Excel and many other technologies are capable of generating normally distributed data drawn from a population with
Question:
Excel and many other technologies are capable of generating normally distributed data drawn from a population with a specified mean and standard deviation. Bone density test scores are measured as z scores having a normal distribution with a mean of 0 and a standard deviation of 1. Generate two sets of sample data that represent simulated bone density scores, as shown below.
• Treatment Group: Generate 10 sample values from a normally distributed population of bone density scores with mean 0 and standard deviation 1.
• Placebo Group: Generate 15 sample values from a normally distributed population of bone density scores with mean 0 and standard deviation 1.

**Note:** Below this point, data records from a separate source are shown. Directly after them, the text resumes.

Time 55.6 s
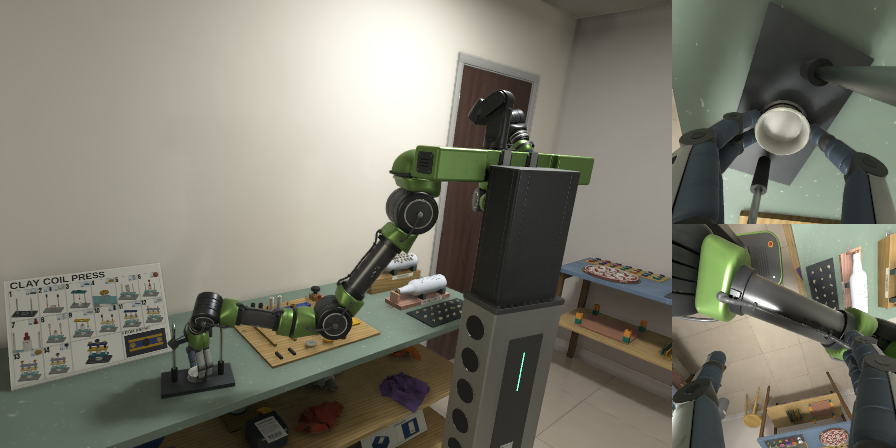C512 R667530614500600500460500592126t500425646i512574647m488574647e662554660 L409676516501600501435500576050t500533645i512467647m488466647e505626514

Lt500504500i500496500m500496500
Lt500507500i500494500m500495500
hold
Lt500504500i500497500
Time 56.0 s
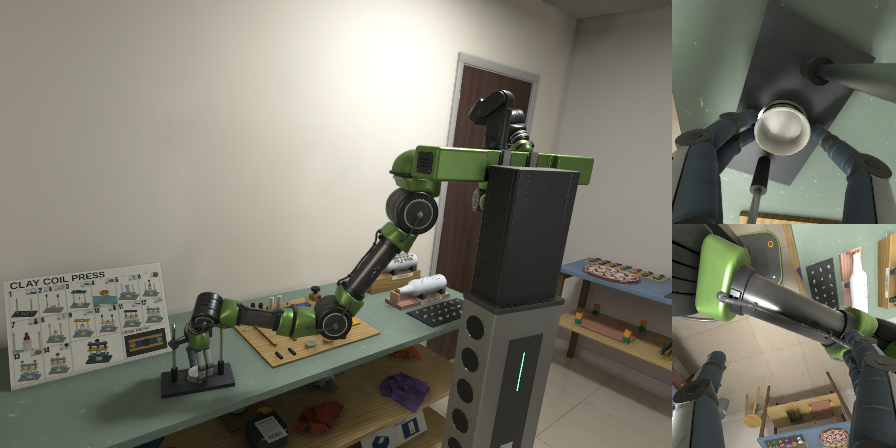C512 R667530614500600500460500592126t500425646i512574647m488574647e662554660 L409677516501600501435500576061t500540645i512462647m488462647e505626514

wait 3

To generate sample data in Excel follow these steps (not available in Excel for Mac 2011):
1. Click the Data tab in the Ribbon.
2. Click the Data Analysis button in the Ribbon. (If Data Analysis is not available, the Data Analysis Toolpak must be installed as described in Section 1-4).
3. The Data Analysis dialog box now appears as shown on the next page.
4. Select Random Number Generation, and then click OK.
5. The Random Number Generation dialog box now appears.
a. Enter a value for the Number of Variables (or the number of columns of data), Number of Random Numbers, Mean, and Standard Deviation.
b. Select Normal in the Distribution box.
c. Click OK to generate the values.
Because each of the two samples consists of random selections from a normally distributed population with a mean of 0 and a standard deviation of 1, the data are generated so that both data sets really come from the same population, so there should be no difference between the two sample means.
a. After generating the two data sets, use a 0.10 significance level to test the claim that the two samples come from populations with the same mean.
b. If this experiment is repeated many times, what is the expected percentage of trials leading to the conclusion that the two population means are different? How does this relate to a type I error?
c. If your generated data leads to the conclusion that the two population means are different, would this conclusion be correct or incorrect in reality? How do you know?
d. If part (a) is repeated 20 times, what is the probability that none of the hypothesis tests leads to rejection of the null hypothesis?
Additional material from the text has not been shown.